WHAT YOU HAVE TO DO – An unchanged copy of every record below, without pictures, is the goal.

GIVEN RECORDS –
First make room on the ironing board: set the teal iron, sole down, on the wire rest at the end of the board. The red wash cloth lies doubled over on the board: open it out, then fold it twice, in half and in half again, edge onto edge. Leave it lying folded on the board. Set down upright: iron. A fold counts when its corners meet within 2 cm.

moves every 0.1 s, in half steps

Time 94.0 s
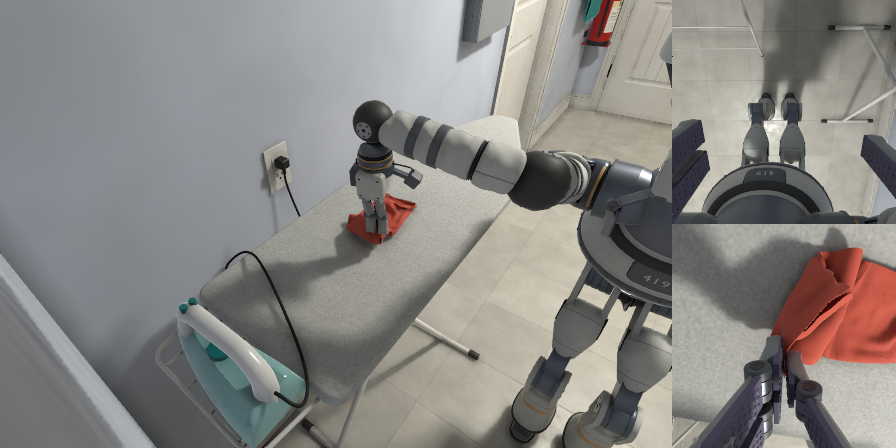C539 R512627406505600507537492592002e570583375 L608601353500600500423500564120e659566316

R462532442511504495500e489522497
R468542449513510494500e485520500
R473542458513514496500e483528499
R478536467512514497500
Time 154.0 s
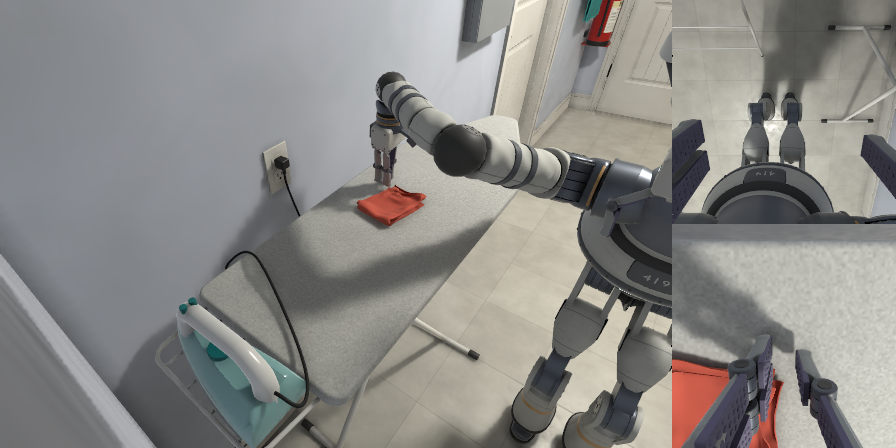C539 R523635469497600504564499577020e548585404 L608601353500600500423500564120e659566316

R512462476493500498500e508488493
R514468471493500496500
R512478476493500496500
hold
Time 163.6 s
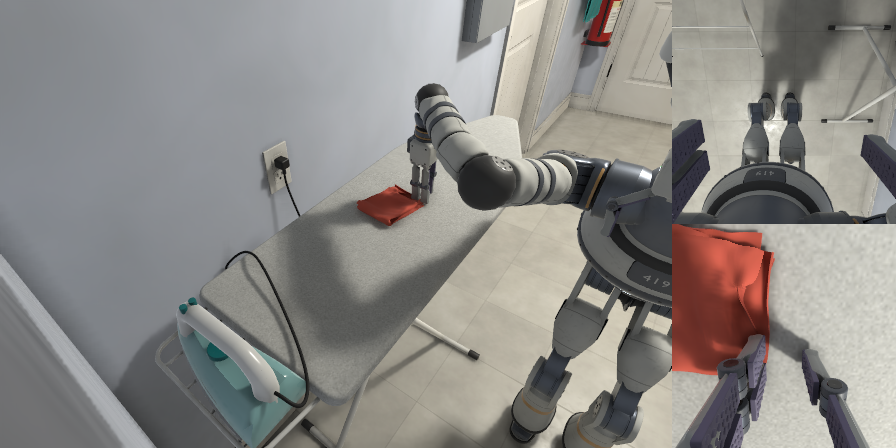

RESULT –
First make room on the ironing board: set the teal iron, sole down, on the wire rest at the end of the board. The red wash cloth lies doubled over on the board: open it out, then fold it twice, in half and in half again, edge onto edge. Leave it lying folded on the board. Set down upright: iron. A fold counts when its corners meet within 2 cm.

moves every 0.1 s, in half steps

Time 94.0 s
C539 R512627406505600507537492592002e570583375 L608601353500600500423500564120e659566316

R462532442511504495500e489522497
R468542449513510494500e485520500
R473542458513514496500e483528499
R478536467512514497500
Time 154.0 s
C539 R523635469497600504564499577020e548585404 L608601353500600500423500564120e659566316

R512462476493500498500e508488493
R514468471493500496500
R512478476493500496500
hold
Time 163.6 s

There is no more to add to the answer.